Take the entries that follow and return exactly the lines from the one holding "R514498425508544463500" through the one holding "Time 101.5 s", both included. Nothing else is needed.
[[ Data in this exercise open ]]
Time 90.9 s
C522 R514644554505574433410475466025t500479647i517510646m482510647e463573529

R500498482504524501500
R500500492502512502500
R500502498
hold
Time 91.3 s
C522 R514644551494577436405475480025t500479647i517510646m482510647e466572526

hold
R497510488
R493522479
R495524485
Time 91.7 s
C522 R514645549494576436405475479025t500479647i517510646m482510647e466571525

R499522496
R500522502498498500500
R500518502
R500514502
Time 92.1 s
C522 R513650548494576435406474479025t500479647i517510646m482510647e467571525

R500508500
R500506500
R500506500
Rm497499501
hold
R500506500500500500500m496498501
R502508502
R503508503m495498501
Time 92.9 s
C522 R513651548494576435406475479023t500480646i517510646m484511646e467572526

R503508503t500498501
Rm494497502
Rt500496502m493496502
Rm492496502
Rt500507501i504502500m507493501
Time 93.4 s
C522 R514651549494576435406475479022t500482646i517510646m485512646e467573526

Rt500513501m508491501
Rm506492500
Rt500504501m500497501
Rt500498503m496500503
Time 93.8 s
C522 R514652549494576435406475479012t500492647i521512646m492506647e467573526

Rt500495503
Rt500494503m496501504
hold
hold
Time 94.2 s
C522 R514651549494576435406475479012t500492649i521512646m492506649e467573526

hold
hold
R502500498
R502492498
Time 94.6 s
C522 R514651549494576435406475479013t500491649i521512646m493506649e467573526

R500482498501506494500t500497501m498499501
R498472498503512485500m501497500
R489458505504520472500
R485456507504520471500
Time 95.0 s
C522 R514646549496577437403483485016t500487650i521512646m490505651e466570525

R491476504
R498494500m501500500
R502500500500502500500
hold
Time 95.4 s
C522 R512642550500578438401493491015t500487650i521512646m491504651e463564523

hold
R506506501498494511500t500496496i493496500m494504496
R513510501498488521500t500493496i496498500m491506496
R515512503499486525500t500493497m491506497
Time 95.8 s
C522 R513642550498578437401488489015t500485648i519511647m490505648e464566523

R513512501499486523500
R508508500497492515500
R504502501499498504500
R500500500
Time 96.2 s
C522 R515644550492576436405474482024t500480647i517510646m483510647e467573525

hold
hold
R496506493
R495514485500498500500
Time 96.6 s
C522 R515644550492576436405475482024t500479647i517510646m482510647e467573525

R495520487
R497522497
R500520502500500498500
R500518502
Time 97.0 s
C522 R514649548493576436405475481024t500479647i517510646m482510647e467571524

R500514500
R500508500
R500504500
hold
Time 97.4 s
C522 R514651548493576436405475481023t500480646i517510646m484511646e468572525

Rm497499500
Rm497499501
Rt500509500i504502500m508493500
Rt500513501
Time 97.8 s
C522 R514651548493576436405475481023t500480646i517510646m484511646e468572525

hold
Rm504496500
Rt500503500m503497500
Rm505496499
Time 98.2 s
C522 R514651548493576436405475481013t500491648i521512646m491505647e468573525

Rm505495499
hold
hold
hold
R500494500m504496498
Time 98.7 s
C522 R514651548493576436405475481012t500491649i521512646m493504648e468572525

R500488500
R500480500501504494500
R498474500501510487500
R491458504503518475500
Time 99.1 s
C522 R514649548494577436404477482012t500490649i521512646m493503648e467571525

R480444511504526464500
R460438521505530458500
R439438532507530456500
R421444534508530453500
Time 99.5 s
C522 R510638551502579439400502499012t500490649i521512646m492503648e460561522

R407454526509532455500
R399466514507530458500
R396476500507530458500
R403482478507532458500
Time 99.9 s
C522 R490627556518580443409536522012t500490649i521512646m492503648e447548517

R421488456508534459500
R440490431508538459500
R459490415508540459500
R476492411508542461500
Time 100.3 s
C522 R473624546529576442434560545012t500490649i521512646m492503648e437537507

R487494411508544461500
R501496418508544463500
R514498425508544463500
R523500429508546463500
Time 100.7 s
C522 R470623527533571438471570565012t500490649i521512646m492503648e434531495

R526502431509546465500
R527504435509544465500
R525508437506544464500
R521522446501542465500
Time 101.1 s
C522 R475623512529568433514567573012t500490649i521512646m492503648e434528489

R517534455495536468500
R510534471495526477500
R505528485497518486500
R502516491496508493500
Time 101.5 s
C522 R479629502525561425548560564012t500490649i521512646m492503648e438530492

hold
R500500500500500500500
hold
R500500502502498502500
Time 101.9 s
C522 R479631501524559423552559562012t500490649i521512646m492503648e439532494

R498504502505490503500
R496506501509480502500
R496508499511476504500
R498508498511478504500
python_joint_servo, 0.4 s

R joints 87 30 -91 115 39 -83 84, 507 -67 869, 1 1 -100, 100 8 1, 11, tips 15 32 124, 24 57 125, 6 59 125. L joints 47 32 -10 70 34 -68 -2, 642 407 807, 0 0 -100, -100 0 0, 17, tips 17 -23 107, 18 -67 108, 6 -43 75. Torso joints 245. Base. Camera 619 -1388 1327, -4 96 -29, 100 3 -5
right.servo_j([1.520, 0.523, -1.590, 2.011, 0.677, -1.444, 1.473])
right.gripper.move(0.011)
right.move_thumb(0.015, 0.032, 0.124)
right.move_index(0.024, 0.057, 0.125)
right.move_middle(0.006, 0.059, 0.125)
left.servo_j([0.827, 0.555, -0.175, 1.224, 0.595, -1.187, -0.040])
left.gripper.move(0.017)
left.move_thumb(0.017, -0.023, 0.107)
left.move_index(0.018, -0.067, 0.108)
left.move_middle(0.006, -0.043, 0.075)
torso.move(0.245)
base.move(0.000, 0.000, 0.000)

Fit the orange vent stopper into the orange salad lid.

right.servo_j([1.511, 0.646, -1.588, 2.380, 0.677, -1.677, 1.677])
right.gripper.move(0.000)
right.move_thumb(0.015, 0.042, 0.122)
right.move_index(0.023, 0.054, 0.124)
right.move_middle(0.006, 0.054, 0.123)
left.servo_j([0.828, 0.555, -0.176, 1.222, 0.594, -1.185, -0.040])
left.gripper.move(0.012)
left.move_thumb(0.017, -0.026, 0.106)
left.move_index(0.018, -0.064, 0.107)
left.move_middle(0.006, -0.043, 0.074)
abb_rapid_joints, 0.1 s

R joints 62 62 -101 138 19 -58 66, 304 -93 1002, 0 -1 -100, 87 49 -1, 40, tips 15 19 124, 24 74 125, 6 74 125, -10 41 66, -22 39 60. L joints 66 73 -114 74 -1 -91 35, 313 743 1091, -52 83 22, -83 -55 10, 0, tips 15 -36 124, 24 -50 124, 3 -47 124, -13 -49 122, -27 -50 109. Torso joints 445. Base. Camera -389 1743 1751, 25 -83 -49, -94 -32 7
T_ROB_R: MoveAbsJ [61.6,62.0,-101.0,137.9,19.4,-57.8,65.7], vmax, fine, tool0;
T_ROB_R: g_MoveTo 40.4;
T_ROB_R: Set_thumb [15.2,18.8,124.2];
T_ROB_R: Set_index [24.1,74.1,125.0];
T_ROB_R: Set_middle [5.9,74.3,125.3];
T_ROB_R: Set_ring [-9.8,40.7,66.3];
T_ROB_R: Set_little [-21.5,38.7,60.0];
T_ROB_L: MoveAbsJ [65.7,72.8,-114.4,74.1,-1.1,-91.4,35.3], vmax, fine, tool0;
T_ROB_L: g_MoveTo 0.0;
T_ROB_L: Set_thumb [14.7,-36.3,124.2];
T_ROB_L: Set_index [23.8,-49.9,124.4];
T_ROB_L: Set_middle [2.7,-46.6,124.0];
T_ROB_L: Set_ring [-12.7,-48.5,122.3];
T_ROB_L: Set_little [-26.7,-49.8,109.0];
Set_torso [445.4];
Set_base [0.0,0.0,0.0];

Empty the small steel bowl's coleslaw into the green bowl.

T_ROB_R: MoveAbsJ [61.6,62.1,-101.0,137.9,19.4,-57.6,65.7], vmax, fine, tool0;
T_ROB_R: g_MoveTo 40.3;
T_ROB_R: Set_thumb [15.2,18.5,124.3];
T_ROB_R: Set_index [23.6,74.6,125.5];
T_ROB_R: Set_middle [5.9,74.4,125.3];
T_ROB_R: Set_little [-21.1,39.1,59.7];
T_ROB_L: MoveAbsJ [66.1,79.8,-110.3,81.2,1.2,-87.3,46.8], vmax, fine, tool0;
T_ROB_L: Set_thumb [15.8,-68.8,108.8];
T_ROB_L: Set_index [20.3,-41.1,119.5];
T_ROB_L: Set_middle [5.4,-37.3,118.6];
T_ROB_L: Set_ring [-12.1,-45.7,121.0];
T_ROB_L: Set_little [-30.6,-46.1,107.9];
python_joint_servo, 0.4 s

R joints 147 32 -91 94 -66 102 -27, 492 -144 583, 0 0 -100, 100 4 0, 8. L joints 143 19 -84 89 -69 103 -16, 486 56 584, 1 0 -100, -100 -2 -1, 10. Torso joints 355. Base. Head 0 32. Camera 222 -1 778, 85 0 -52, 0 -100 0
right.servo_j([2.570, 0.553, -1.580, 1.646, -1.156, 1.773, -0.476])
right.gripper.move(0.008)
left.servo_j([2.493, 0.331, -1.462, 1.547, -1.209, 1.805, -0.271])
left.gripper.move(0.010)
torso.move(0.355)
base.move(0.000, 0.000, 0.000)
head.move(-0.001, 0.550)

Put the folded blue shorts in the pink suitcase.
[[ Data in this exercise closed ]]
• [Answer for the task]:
R514498425508544463500
R523500429508546463500
Time 100.7 s
C522 R470623527533571438471570565012t500490649i521512646m492503648e434531495

R526502431509546465500
R527504435509544465500
R525508437506544464500
R521522446501542465500
Time 101.1 s
C522 R475623512529568433514567573012t500490649i521512646m492503648e434528489

R517534455495536468500
R510534471495526477500
R505528485497518486500
R502516491496508493500
Time 101.5 s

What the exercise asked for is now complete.